Hel ist keine Dämonin, sondern eine Verwalterin. Sie richtet nicht, sie quält nicht – sie bewahrt. Die Toten, die zu ihr kommen, sind nicht moralisch verurteilt, sondern schlicht gestorben.

Doch genau hier liegt das Problem: In Hels Reich gibt es keine Hoffnung auf Rückkehr. Der Tod Balders zeigt das brutal deutlich. Hel ist verhandlungsbereit, aber unerbittlich. Ein einziger Akt der Verweigerung genügt, um die Auferstehung zu verhindern.

Im Vergleich dazu erscheint der christliche Tod revolutionär: Der Tod ist nicht mehr Endstation, sondern Durchgang. Hel als neutrale Todesgöttin wird damit theologisch obsolet – ersetzt durch Himmel, Hölle und Auferstehung.

Nicht zufällig wird Hel in späteren christlichen Texten dämonisiert. Ihre ursprüngliche Rolle ist zu mächtig, zu ruhig, zu endgültig.

Bild unten: Freyja mit Miezekätzchen

  1. Freyja – Leid, Liebe und Verlust

Freyja ist keine Kriegergöttin im klassischen Sinne, obwohl sie Gefallene empfängt. Sie ist eine Göttin der Ambivalenz: Liebe, Sexualität, Magie, Tod, Verlust. Sie weint um ihren verschwundenen Gatten – nicht als Schwäche, sondern als Ausdruck kosmischer Trauer.

In Freyja ist Leid nicht zu überwinden, sondern zu durchleben. Sie verkörpert eine Welt, in der Schmerz Teil der Ordnung ist, nicht ihr moralisches Versagen.

Diese Vorstellung steht dem Christentum näher, als man zunächst denkt. Die trauernde Maria unter dem Kreuz übernimmt eine ähnliche Funktion: weibliches Leid als spirituelle Tiefe, nicht als Defizit.

Doch während Freyjas Leid keinen Ausweg bietet, führt Marias Leid zur Erlösung.

Bild unten: Frigg und Odin

  1. Frigg – Wissen ohne Macht

Frigg weiß um den Tod ihres Sohnes Balders – oder ahnt ihn zumindest – und kann ihn dennoch nicht verhindern. Ihre Ohnmacht ist keine individuelle Tragödie, sondern ein theologisches Statement: Wissen bedeutet nicht Kontrolle.

Frigg ist Mutter, Seherin, Königin – und dennoch dem Schicksal unterworfen. Ihre Rolle macht deutlich, dass selbst weibliche Weisheit und Fürsorge keine Garantie gegen Verlust sind.

Das Christentum verschiebt diese Dynamik. Die Mutter Gottes weiß ebenfalls um das Leid ihres Sohnes – doch dieses Leid erhält einen Sinn. Friggs Wissen bleibt tragisch. Marias Wissen wird heilsgeschichtlich.

  1. Die weibliche Dimension nach Ragnarök

Nach Ragnarök sind es nicht die großen männlichen Götter, die dominieren. Die Welt wird still, erneuert, fruchtbar. Überleben nicht die Krieger, sondern die Strukturen des Lebens: Erde, Zeit, Erinnerung.

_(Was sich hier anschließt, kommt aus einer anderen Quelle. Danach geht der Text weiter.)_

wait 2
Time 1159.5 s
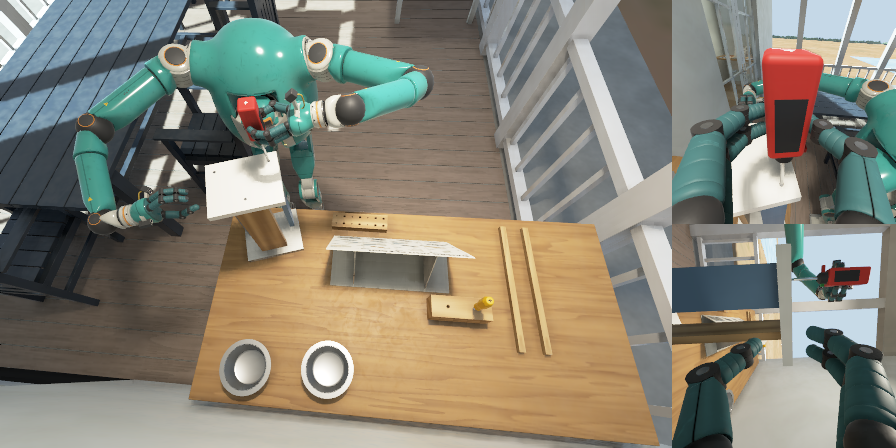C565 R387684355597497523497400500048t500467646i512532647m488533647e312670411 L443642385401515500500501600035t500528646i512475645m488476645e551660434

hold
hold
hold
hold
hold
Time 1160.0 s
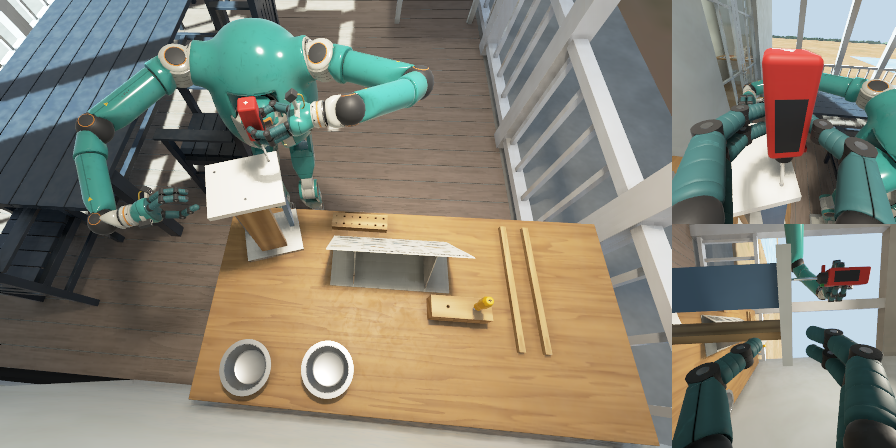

Hier zeigt sich eine weibliche Logik des Neubeginns, die jedoch keine Erlösung garantiert. Die Welt beginnt neu – aber ohne Versprechen.

Das Christentum übernimmt genau diesen Punkt – und radikalisiert ihn: Der Neubeginn wird endgültig, die Wiederkehr des Chaos ausgeschlossen.

  1. Fazit: Die verdrängten Göttinnen

Die Christianisierung des germanischen Raums war nicht nur der Sieg eines Gottes über viele – sondern die Verdrängung weiblicher kosmischer Prinzipien. Schicksal wird zu Vorsehung. Tod wird Durchgang. Leid wird sinnvoll.

Die Göttinnen waren zu ehrlich. Sie boten keine Erlösung, sondern Wahrheit.

Vielleicht akzeptierten viele Menschen das Christentum nicht trotz dieser Göttinnen – sondern weil deren Weltbild bereits gezeigt hatte, dass selbst göttliche Weiblichkeit nicht retten kann.

Und vielleicht liegt darin der eigentliche Bruch:
Nicht zwischen Odin und Christus,
sondern zwischen Hel und der Auferstehung,
zwischen den Nornen und der göttlichen Gnade.